Jetzt ließ Knox etwas erkennen, das eindeutig nach Zerknirschtheit aussah. »Von deiner Überprüfung.«
»Du hast mich überprü
fen lassen?« Ich wusste nicht, ob ich mich geschmeichelt oder beleidigt fühlen sollte. Dann hatten Julius und die andere Frau über mich geredet, als ich sie belauscht hatte. Darüber, dass ich überprüft worden war – bevor ich überhaupt den Wunsch geäußert hatte, bei ihnen mitzumachen. Auf Knox’ Veranlassung hin.
»Wenn du das so sagst, klingt es, als wäre ich ein Stalker oder so.« Knox sah unglücklich aus. »Dabei ist es nur die Standardprozedur für neue Leute bei ReVerse. Und irgendwie … irgendwie hatte ich so ein Gefühl, dass du zu uns passen könntest.« Er sah verlegen zu Boden. »Oder vielleicht habe ich es mir auch nur gewünscht.«
Ich wurde rot und ein warmer Strom flutete durch meinen Magen, breitete sich bis in meine Zehenspitzen aus. Knox hatte darauf gehofft, dass ich Teil von ReVerse werden würde. Das war die beste Nachricht des Tages.

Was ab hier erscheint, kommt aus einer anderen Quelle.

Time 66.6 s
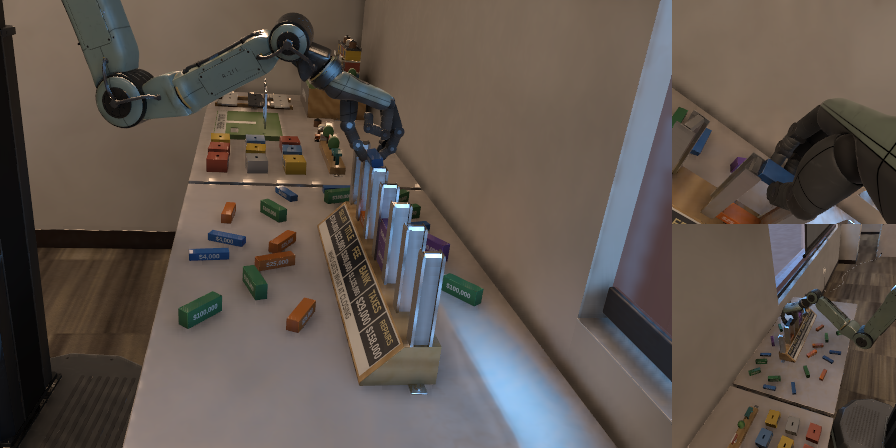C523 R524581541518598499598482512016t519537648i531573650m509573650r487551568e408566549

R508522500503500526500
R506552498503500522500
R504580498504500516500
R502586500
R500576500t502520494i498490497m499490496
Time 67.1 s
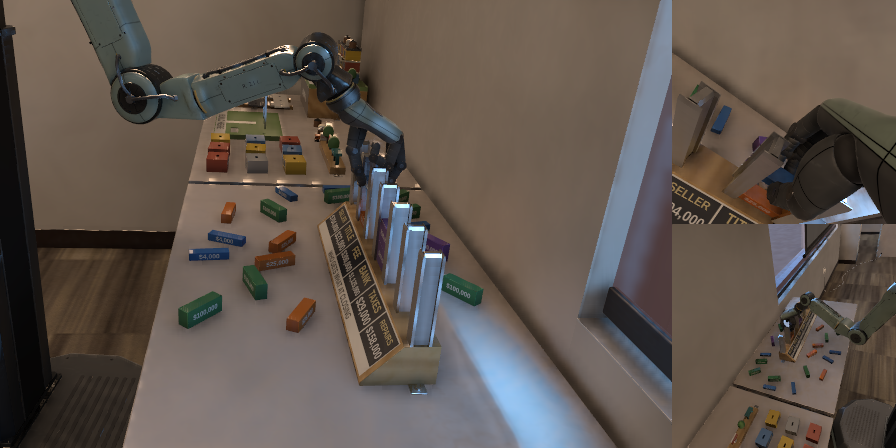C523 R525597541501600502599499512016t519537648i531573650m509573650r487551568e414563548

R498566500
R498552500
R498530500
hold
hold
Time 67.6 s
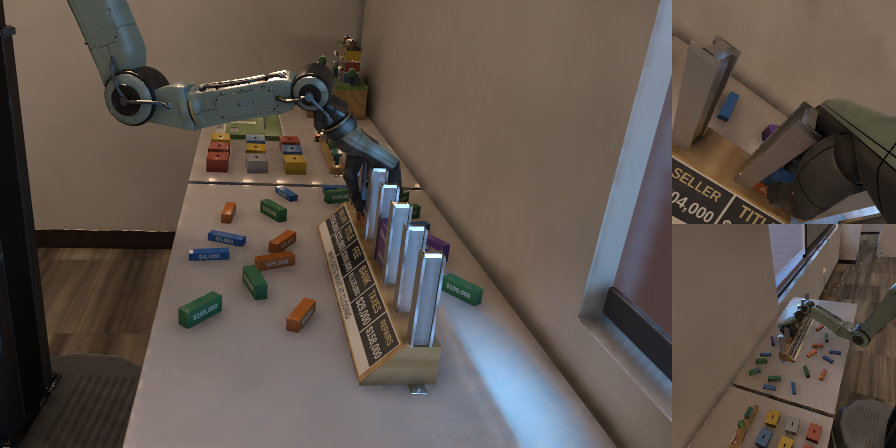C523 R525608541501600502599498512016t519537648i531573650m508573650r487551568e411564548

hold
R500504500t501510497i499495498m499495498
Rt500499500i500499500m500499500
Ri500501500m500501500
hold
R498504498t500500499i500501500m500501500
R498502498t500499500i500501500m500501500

»Bist du sauer?«, fragte er mich.
»Nein«, antwortete ich viel zu eilig. »Überhaupt nicht.« Wieder sah er mich an, und ich hatte das Gefühl, als würde ich in diesem Moment über den Mond spazieren – ganz schwerelos. Der Moment dauerte lang und länger, und irgendwann unterbrach ich den Blick, weil ich glaubte, dass Knox sonst all meine Gedanken und Gefühle daran würde ablesen können.
»Danke übrigens, dass du mir vorhin bei Delta geholfen hast«, sagte ich und sah hinunter auf den Pier.
»Nicht der Rede wert.« Knox schob die Hände in die Taschen. »Wenn du irgendwann davon erzählen willst, gut. Wenn nicht, auch gut. Bei ReVerse ist es egal, welche Gründe du hast. Solange du zu uns hältst, halten wir zu dir.«
»Der König hat mir meine Zukunft weggenommen«, sagte ich so schnell, dass ich mich selbst kaum verstand. »Ich habe jede Art von Technologie geliebt, ich habe für sie gelebt, schon seit ich ein kleines Mädchen war. Und jetzt … jetzt ist da nichts mehr. Deswegen werde ich tun, was immer ich kann. Solange wir nur die Abkehr damit beenden.« Dafür hätte ich alles gegeben. Weil Leopold mir alles weggenommen hatte, meinen Kopf, mein Leben, meine Pläne. Aber obwohl ich Knox gerne alles darüber erzählt hätte, durfte ich es nicht. Meine Eltern hatten es von Beginn an so gehalten und mir eingeschärft, niemandem von meinem optimierten Gehirn zu erzählen. Wobei optimiert seit der Abkehr wohl eher verkrüppelt bedeutete.